Aazen shrugged. "Perhaps he was not privy to his family's intentions. Or they were not aware he was also our client and so failed to warn him. What do you propose to do?"

"I intend to send a message. Chadossa's son will bear it for me, and his sire will learn the price of betrayal."

"You risk the wrath of a powerful family," Aazen warned, but he already knew what his father would say.

"My own family's resources far outstrip any the Chadossas could gather," Balram said confidently.

"And will your family support such a bold action?" Aazen dared to ask.

Uncharacteristically, his father waved it off with a chuckle. "Even Daen could not argue with the profit already amassed in this venture. And if Chadossa acts anything like I expect him to, the authorities will never trace the message back to us." His father's expression changed as he looked on his son. "You'll have to deliver the item to him, Aazen." Aazen kept his face neutral.

"Is there no one else?"

"None of the others will touch the broken items," Balram said. "They're afraid."

So was his father, though the man would never admit it. He should be afraid, Aazen thought. Any rational person would be.

"I'll take care of it, Father," he said. "There is another issue."

"What is it?"

"When we retrieved the items, we encountered a woman in the Delve—a Harper."

Balram's lip curled. "They turn up in the most inconvenient places. Did you deal with her?"

"I left her to bleed out, but perhaps I shouldn't have. She knew the wizard. She may have been his apprentice. If so, we could have used her."

Balram shook his head. "Too risky. Secrecy is our best advantage in this, and it's possible she knows another way out. Your only mistake was in not making sure she was dead. We'll take care of that tomorrow."

Aazen nodded. If he had had his way, they would never have returned to the Delve at all. The memories it held for him were not pleasant ones. He still felt it—the distant menace, the sensation of being trapped—whenever he went down there. "What if more apprentices unexpectedly turn up?" he asked.

"As with the woman, they'll find the Delve a place much changed from what it was before," Balram said.

CHAPTER SIXTEEN

The Howling Delve

3 Marpenoth, the Year of Lightning Storms (1374 DR)

Meisha opened her eyes to a blurry world of smoke and stink—the full, cloying smell of sweat and unwashed bodies, broken only by the pungent odor of some kind of herb.

She was still underground, lying on a pallet of blankets. She could make out the uneven rock ceiling by the light of a torch suspended on the wall above her head. Smoke from the brand drifted languidly in the air until it reached the ceiling, then it was swept away like river water to a darkened corner of the room. If Varan's magics still functioned, he must be nearby, Meisha thought.

She tried to sit up and felt pain lance through her lower back. The stab wound was still fresh. She should be dead.
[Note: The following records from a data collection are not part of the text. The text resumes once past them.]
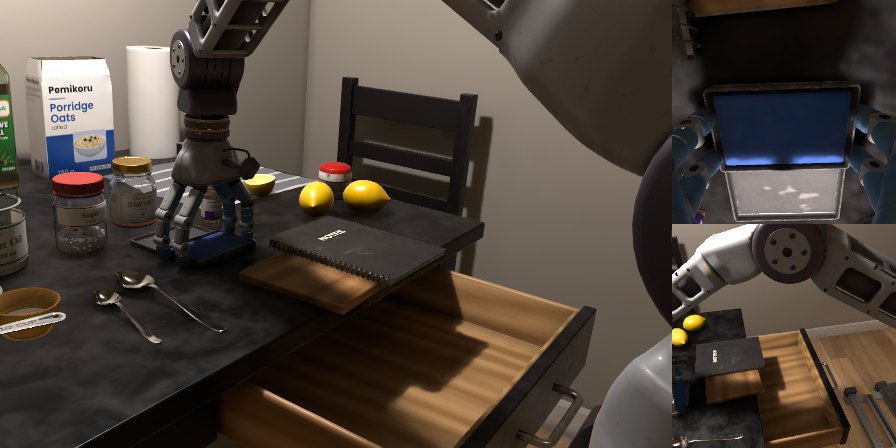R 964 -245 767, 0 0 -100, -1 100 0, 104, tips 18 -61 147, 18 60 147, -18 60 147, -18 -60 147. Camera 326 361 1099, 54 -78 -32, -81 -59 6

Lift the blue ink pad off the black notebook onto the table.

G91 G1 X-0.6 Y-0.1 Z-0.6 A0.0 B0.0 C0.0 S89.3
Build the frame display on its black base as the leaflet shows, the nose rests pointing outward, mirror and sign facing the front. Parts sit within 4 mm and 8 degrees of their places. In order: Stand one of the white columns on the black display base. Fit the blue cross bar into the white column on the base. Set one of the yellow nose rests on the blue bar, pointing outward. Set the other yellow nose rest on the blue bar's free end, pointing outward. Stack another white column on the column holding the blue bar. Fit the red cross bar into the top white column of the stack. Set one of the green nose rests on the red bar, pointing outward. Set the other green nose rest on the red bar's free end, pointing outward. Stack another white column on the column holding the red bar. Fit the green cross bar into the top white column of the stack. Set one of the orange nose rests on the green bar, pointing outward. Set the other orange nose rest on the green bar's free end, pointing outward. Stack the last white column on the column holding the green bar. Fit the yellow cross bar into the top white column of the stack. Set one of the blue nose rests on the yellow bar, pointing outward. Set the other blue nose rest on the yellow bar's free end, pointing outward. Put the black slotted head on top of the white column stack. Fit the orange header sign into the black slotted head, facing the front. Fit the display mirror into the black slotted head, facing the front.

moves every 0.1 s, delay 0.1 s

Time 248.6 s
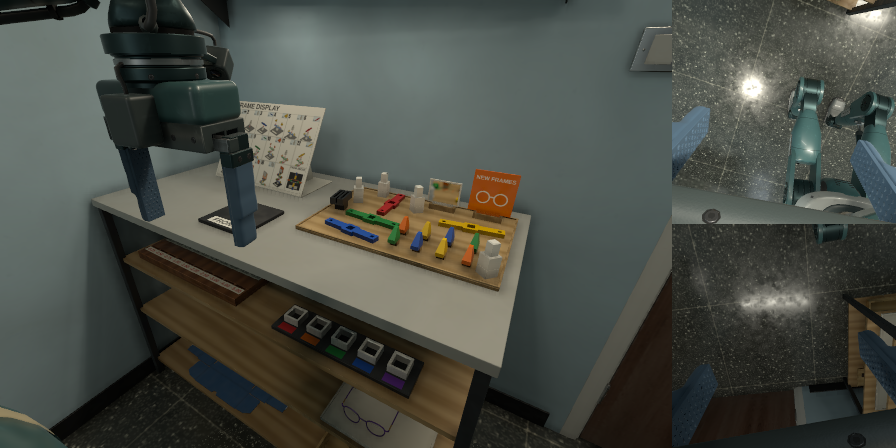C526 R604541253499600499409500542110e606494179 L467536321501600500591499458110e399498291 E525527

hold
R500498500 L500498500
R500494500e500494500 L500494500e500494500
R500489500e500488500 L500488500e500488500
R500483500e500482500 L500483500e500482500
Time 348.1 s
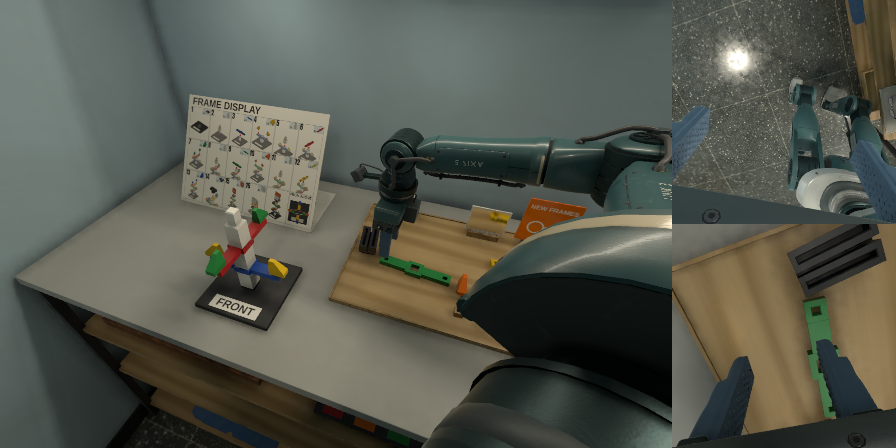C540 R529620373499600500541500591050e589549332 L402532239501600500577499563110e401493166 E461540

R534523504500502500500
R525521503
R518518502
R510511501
Someone must have found her and treated the wound—Varan?

Meisha felt a stiff bandage encasing her abdomen, which seemed to be the source of the herb scent. But she could tell at least some of the bones in her wrist had reknit while she slept. Whoever had treated her had done so with some magical aid, but not much.

She examined her surroundings. The chamber around her was wide, with a low ceiling that dipped almost to the ground in some corners and fluted upward sharply in others. This place Meisha recognized. She'd made her pact to become Varan's apprentice here, over a pit of flames.
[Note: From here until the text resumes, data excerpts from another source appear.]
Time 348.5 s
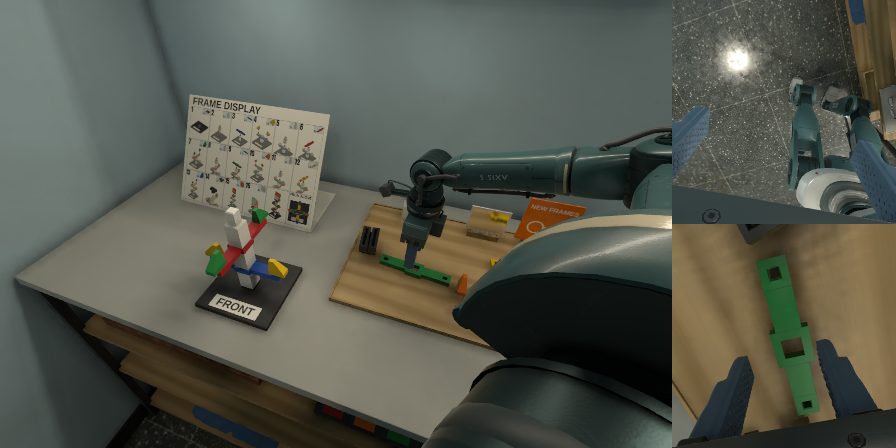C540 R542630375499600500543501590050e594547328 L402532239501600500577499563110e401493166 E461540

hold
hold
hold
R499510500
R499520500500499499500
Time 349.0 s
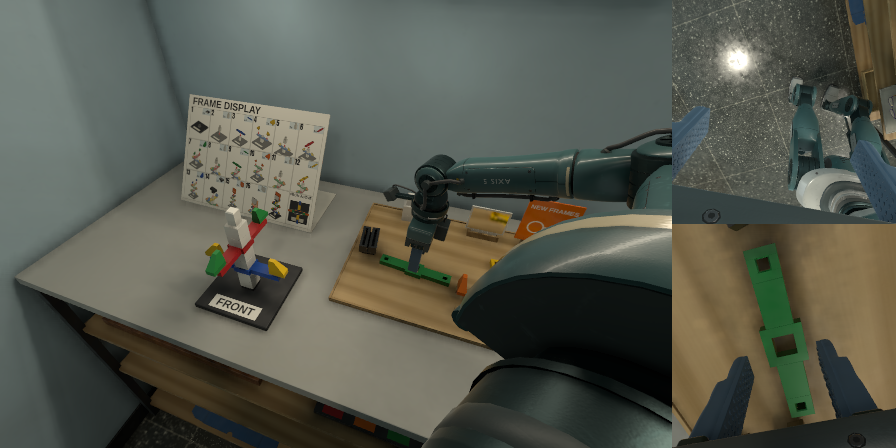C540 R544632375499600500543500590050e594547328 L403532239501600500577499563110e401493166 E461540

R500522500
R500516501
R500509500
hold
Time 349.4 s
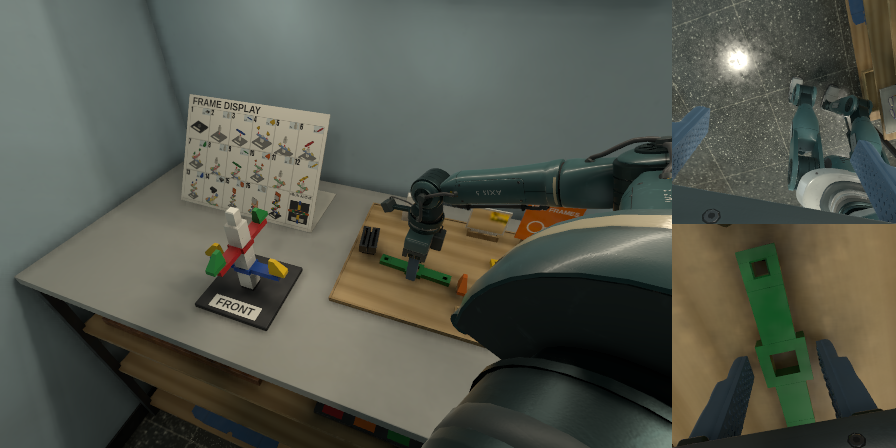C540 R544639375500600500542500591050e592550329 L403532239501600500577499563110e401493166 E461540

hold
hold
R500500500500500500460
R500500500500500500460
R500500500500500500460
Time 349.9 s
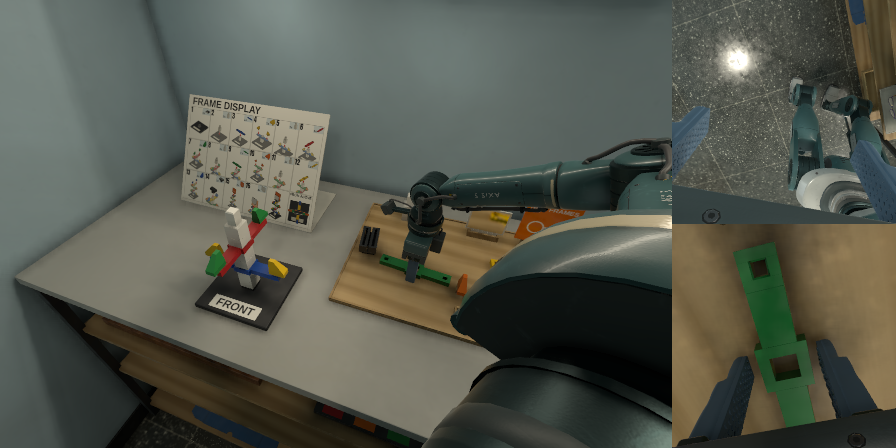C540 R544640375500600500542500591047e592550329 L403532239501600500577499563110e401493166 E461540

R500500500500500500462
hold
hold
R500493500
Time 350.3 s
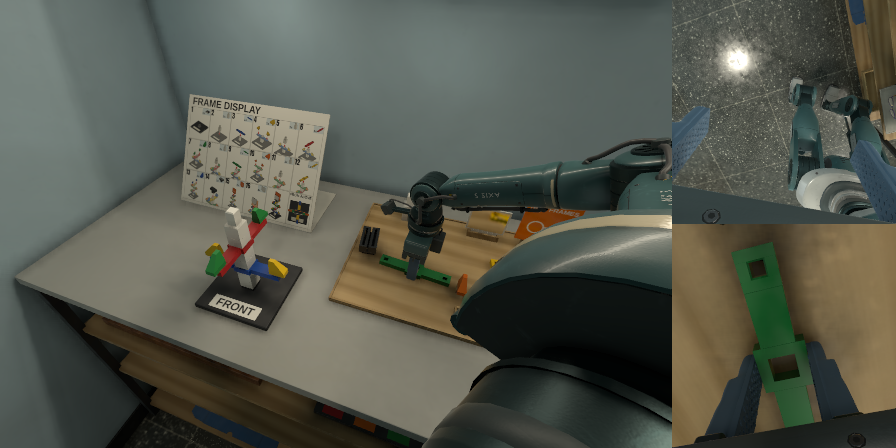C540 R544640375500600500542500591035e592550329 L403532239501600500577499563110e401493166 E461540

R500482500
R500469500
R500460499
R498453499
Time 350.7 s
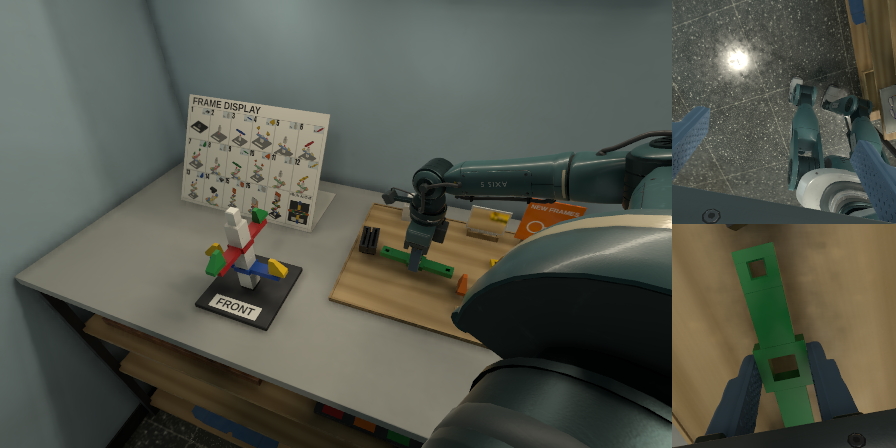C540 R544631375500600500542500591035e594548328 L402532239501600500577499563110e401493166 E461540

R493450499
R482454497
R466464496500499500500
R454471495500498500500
As an apprentice, she'd taken meals here or used the space for study that did not involve casting. Despite the cold and damp of the underground environment, Varan had had the chamber richly appointed. Placed in the center of the room was a round, cherry wood table—with thicker legs than her own—surrounded by soft, wingback armchairs. Two couches with tasseled silk pillows had flanked a bookcase wedged along the wall. All of it had huddled around small fire pits, with Varan's ventilation magic handy to carry the smoke away through one of the carved flues in the ceiling.
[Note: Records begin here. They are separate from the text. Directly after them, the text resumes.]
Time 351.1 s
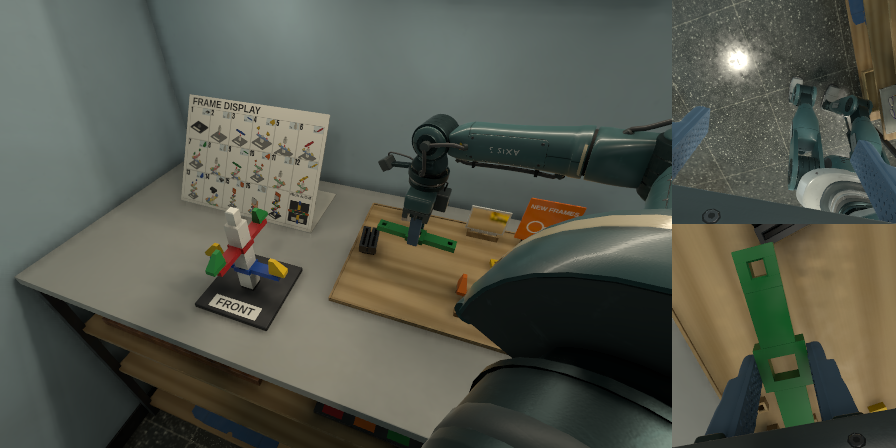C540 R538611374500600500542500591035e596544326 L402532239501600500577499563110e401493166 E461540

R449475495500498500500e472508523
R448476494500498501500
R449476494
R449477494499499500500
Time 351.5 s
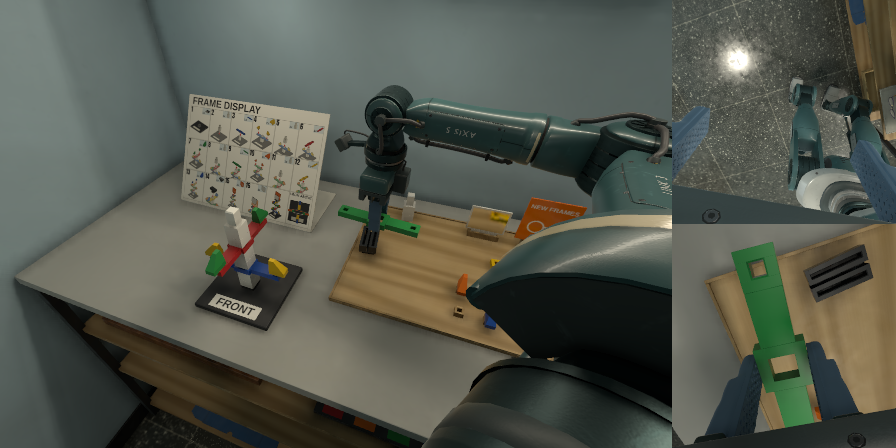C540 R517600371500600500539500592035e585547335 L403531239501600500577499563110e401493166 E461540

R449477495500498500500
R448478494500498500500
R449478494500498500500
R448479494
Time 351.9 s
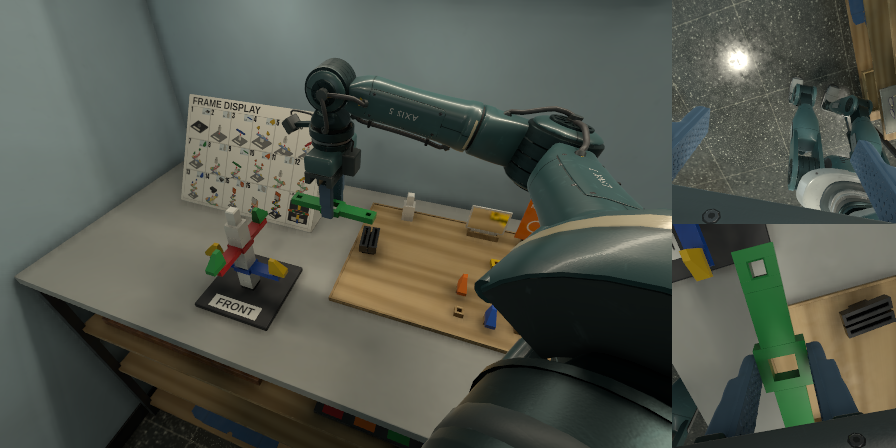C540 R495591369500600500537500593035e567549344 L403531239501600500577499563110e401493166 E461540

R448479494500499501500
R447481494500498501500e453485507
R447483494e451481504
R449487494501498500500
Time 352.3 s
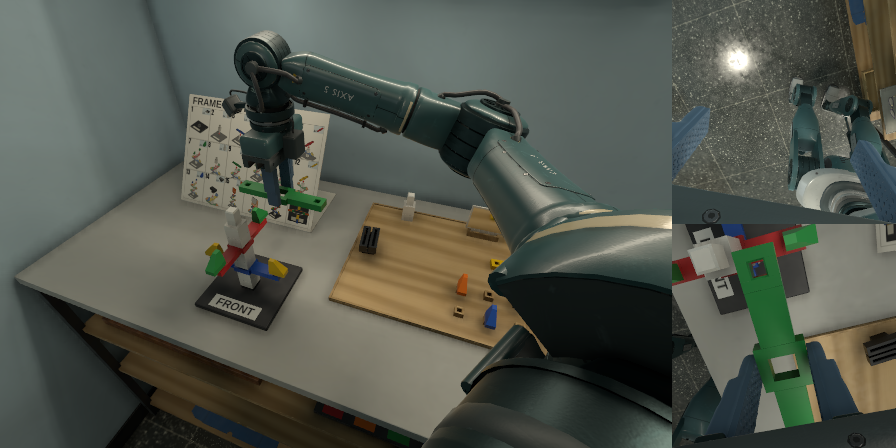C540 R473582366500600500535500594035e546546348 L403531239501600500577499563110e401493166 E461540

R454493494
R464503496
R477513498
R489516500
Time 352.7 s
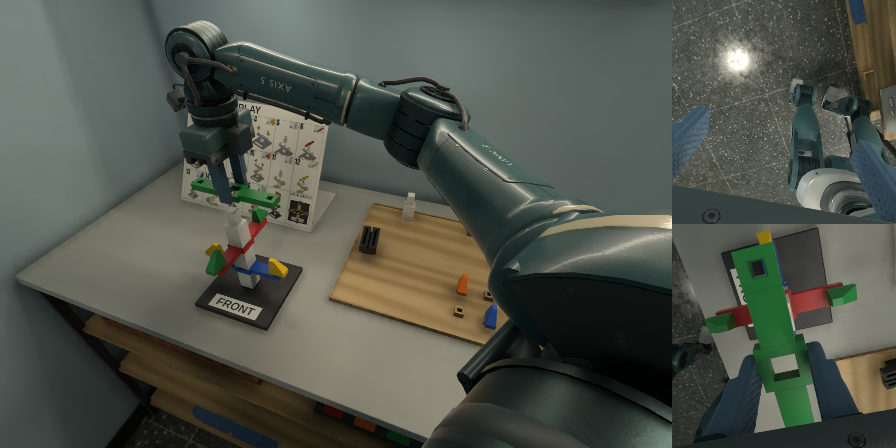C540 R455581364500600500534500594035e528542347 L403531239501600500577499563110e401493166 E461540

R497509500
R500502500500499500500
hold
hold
But now the chamber was stripped of all furnishing. A sagging length of rope hung around her pallet and held a stained sheet for privacy. Meisha could make out dozens more of the boxed-off areas around the chamber. Distorted shapes moved within them like a complex shadow play. People, Meisha thought—a fair number, at that.

She could hear their voices, sometimes whispering in low tones, other times pitched loudly to carry across the chamber.

"I'm tellin' ye, pick one day for butchering, and we won't have that awful stink to wake to."

"Five toys just today—that's got it, my time's coming up. Always does when yer five times as likely to lose an eye."

"Where's Iadra? Somebody'd best tell her to be puttin' the mark up."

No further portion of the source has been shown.